For starters, if you have a deductible, your insurer wasn't the only one that had to pay. In a $10,000 accident with a $1,000 deductible, you have a stake in the outcome as well – to be precise, $1,000. If your insurer is lax about bringing subrogation cases to court, it might opt to recoup its expenses by boosting your premiums. On the other hand, if it has a knowledgeable legal team and goes after those cases efficiently, it is doing you a favor as well as itself. If all $10,000 is recovered, you will get your full thousand-dollar deductible back. If it recovers half (for instance, in a case where you are found one-half responsible), you'll typically get half your deductible back, depending on the laws in your state.
In addition, if the total cost of an accident is more than your maximum coverage amount, you may have had to pay the difference, which can be extremely spendy. If your insurance company or its property damage lawyers, such as attorneys that specialize in auto accidents Powder Springs GA, successfully press a subrogation case, it will recover your losses as well as its own.

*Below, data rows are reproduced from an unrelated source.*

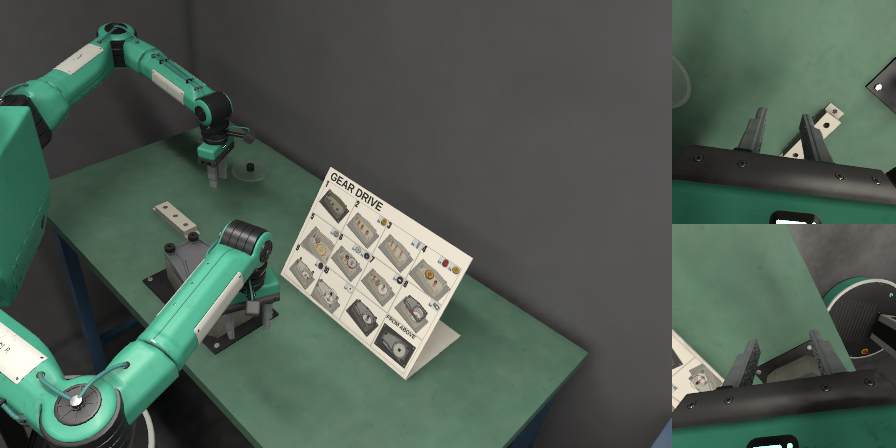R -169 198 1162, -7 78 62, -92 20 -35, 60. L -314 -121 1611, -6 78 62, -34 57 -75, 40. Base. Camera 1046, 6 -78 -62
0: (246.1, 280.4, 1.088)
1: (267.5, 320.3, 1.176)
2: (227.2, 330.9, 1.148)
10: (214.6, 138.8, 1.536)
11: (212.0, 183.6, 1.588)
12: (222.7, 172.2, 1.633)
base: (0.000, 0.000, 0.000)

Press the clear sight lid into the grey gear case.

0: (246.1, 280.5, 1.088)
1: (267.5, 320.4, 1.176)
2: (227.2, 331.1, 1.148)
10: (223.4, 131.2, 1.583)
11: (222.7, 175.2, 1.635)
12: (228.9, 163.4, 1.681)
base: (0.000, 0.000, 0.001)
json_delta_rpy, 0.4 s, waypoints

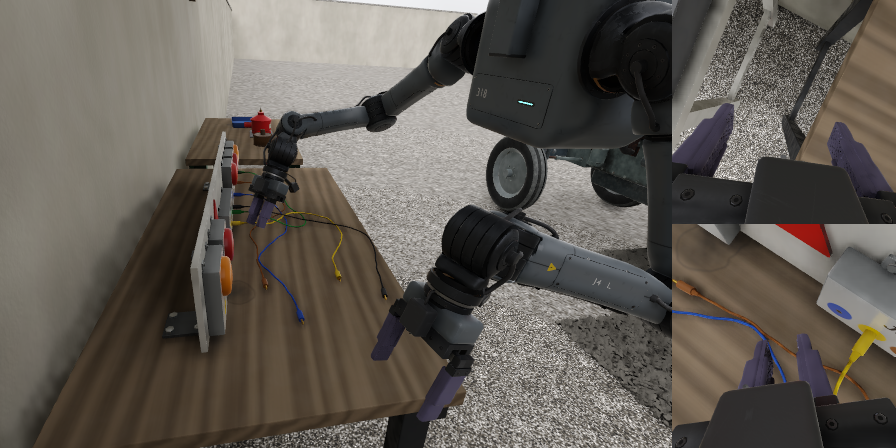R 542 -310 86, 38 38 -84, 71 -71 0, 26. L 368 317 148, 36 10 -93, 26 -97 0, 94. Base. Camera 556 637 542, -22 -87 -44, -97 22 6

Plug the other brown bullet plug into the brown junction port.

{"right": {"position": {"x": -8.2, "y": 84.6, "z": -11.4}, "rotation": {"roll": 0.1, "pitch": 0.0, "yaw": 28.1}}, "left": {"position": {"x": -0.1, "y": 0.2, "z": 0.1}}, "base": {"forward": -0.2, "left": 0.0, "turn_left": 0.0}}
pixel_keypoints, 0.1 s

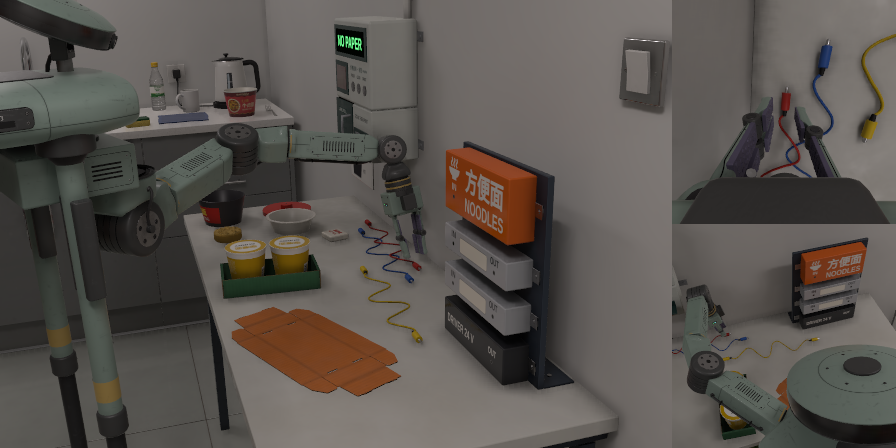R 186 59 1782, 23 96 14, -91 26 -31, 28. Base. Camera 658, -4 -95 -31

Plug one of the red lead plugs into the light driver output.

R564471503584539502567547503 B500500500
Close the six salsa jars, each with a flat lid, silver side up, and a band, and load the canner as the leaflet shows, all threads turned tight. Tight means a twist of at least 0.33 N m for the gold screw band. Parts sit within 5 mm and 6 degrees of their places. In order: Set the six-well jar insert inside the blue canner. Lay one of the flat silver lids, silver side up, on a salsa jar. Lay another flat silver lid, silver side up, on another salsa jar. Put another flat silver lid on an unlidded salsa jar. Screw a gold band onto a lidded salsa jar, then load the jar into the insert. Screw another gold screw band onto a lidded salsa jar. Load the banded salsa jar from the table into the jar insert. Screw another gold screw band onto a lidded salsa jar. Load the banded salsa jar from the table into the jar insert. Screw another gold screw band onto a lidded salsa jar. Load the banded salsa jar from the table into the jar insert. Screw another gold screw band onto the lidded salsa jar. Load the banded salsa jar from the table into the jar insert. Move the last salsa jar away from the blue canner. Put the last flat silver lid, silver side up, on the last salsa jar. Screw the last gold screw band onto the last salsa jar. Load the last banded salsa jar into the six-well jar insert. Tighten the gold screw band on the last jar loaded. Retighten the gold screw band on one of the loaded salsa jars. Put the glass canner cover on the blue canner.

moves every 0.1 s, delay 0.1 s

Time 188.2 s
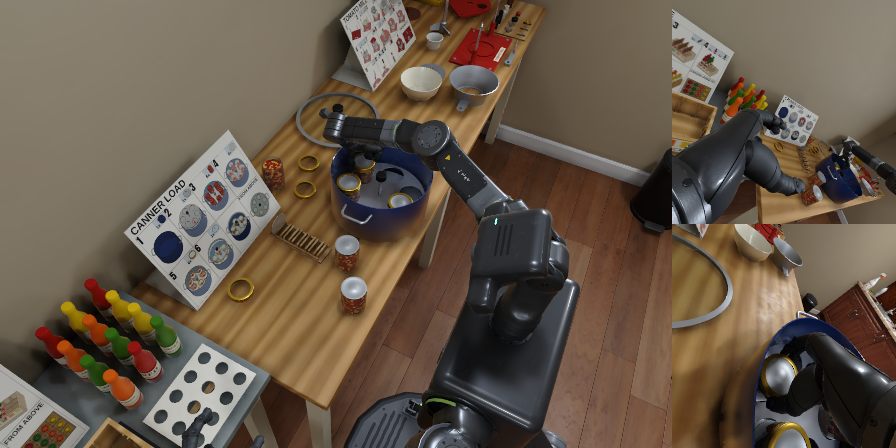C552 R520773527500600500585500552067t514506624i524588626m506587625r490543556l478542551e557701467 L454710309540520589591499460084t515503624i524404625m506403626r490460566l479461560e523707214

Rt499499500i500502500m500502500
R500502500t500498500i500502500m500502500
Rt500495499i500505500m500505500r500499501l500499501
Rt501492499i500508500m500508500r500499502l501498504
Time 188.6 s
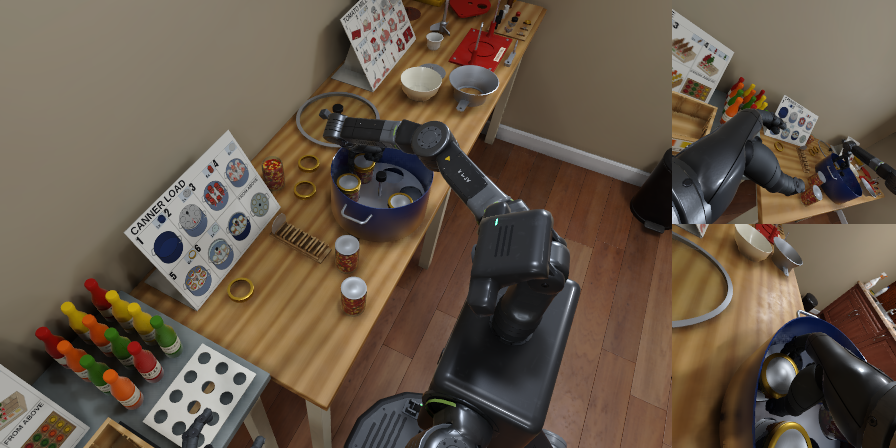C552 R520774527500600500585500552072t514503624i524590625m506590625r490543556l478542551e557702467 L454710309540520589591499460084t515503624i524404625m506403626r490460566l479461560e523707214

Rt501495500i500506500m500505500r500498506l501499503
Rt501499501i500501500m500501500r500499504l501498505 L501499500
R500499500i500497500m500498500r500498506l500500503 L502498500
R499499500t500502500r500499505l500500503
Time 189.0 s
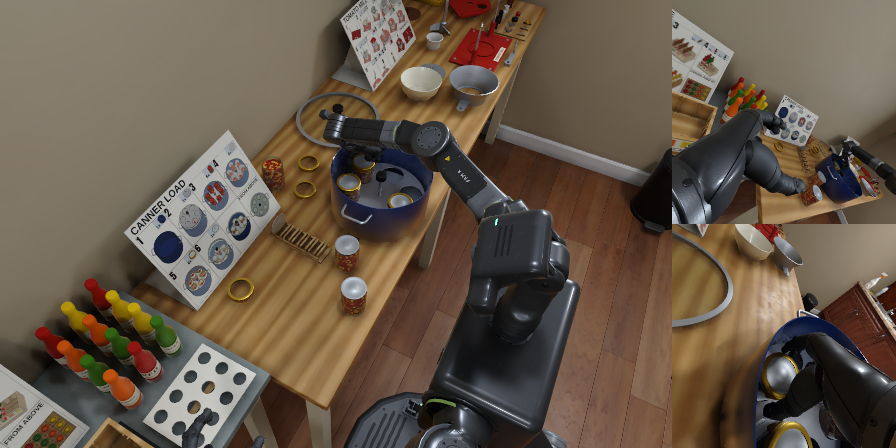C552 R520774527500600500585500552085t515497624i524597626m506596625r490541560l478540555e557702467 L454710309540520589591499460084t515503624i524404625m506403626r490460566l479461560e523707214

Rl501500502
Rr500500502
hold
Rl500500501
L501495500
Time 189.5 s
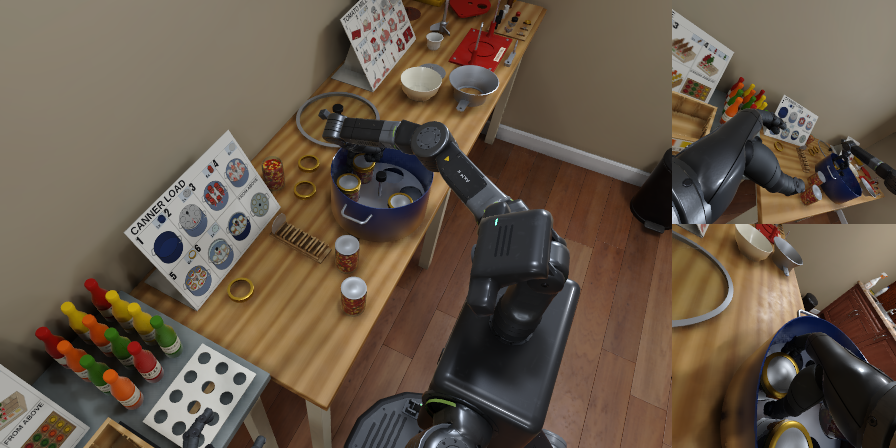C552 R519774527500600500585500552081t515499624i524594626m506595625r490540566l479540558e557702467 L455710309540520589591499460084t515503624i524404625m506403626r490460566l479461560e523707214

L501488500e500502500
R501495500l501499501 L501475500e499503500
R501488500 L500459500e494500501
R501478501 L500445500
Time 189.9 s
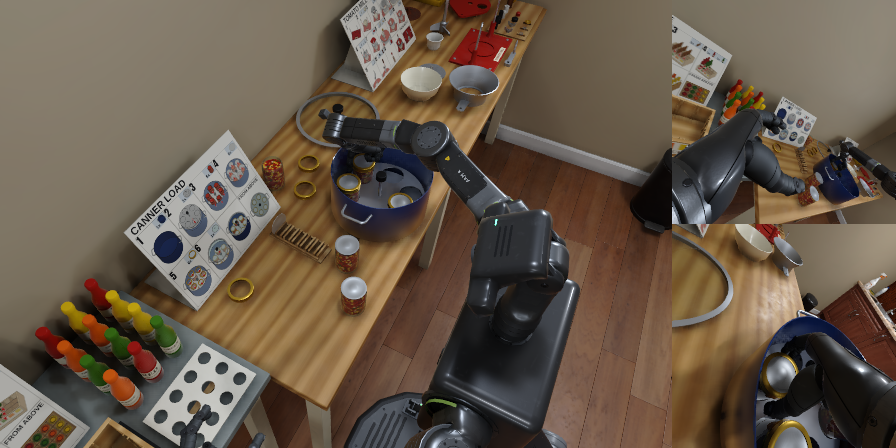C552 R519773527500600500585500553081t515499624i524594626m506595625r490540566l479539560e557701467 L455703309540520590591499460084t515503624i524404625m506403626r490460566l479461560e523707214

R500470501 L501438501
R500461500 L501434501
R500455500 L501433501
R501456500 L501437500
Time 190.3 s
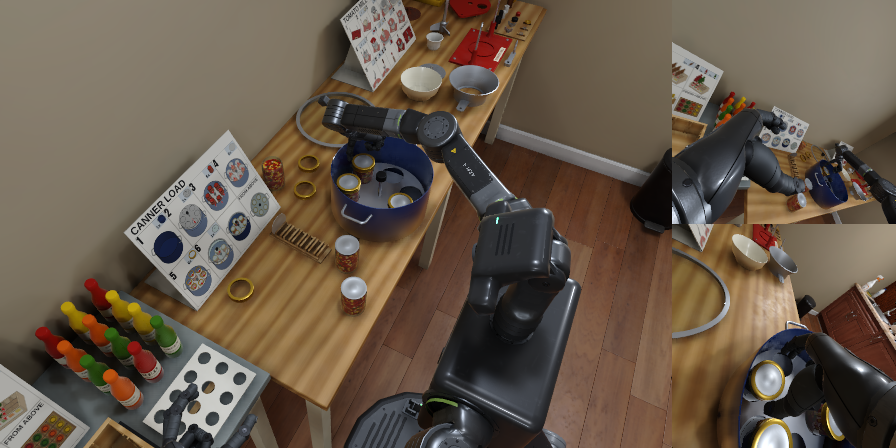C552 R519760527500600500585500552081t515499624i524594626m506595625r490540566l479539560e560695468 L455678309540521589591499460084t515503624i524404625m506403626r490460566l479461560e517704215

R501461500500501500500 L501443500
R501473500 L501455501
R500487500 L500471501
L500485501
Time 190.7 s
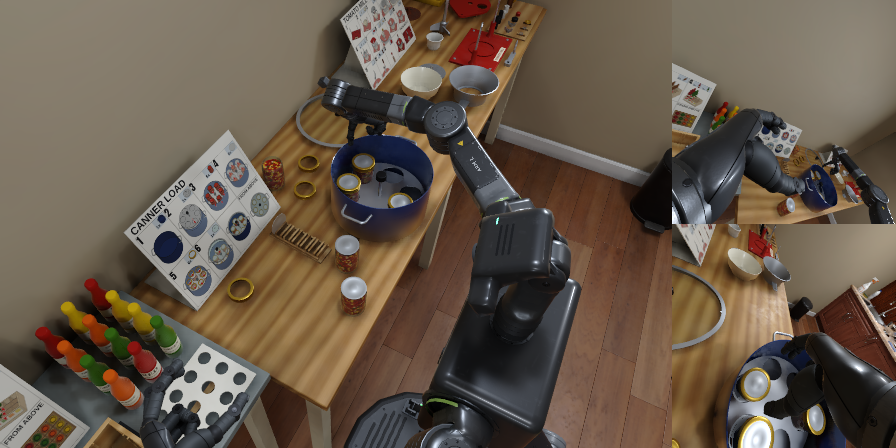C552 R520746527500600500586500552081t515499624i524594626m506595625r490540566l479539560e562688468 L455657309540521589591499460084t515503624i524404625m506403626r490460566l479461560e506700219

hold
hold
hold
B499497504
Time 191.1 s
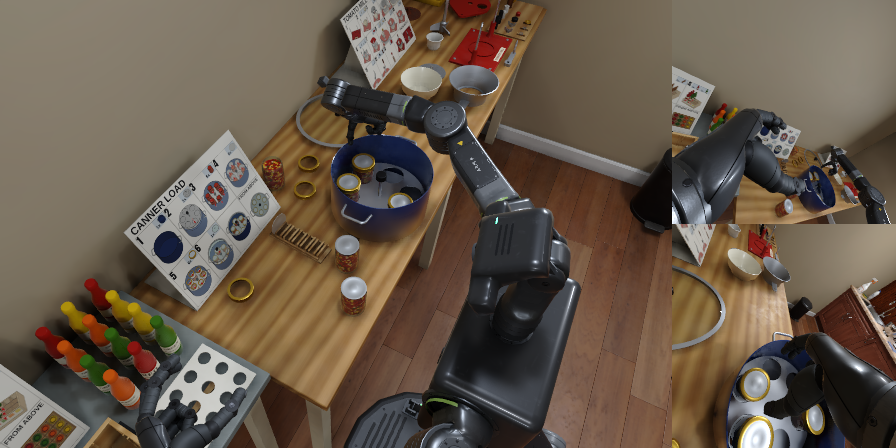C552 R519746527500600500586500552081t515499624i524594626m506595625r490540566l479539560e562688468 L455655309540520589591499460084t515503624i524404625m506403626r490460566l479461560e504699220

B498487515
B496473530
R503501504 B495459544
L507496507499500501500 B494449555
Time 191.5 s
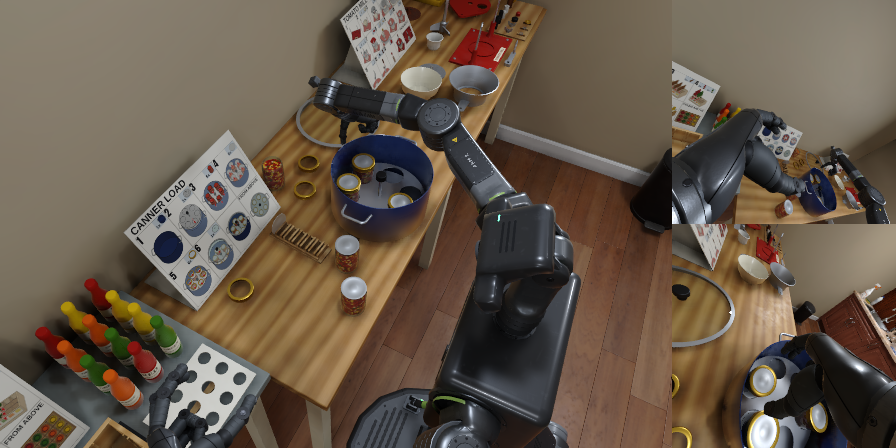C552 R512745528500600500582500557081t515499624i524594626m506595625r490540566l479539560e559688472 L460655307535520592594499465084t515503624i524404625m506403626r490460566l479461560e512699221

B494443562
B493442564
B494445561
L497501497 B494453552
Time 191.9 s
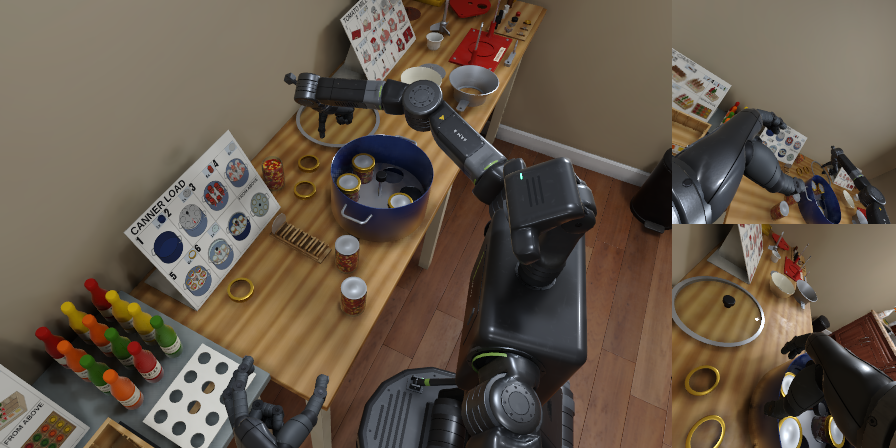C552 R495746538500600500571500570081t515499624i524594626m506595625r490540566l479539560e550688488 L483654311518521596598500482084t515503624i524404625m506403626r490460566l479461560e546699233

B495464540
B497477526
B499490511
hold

All insurance agencies are not the same. When comparing, it's worth researching the records of competing firms to evaluate whether they pursue winnable subrogation claims; if they resolve those claims with some expediency; if they keep their policyholders advised as the case continues; and if they then process successfully won reimbursements right away so that you can get your money back and move on with your life. If, instead, an insurer has a record of paying out claims that aren't its responsibility and then protecting its bottom line by raising your premiums, you'll feel the sting later.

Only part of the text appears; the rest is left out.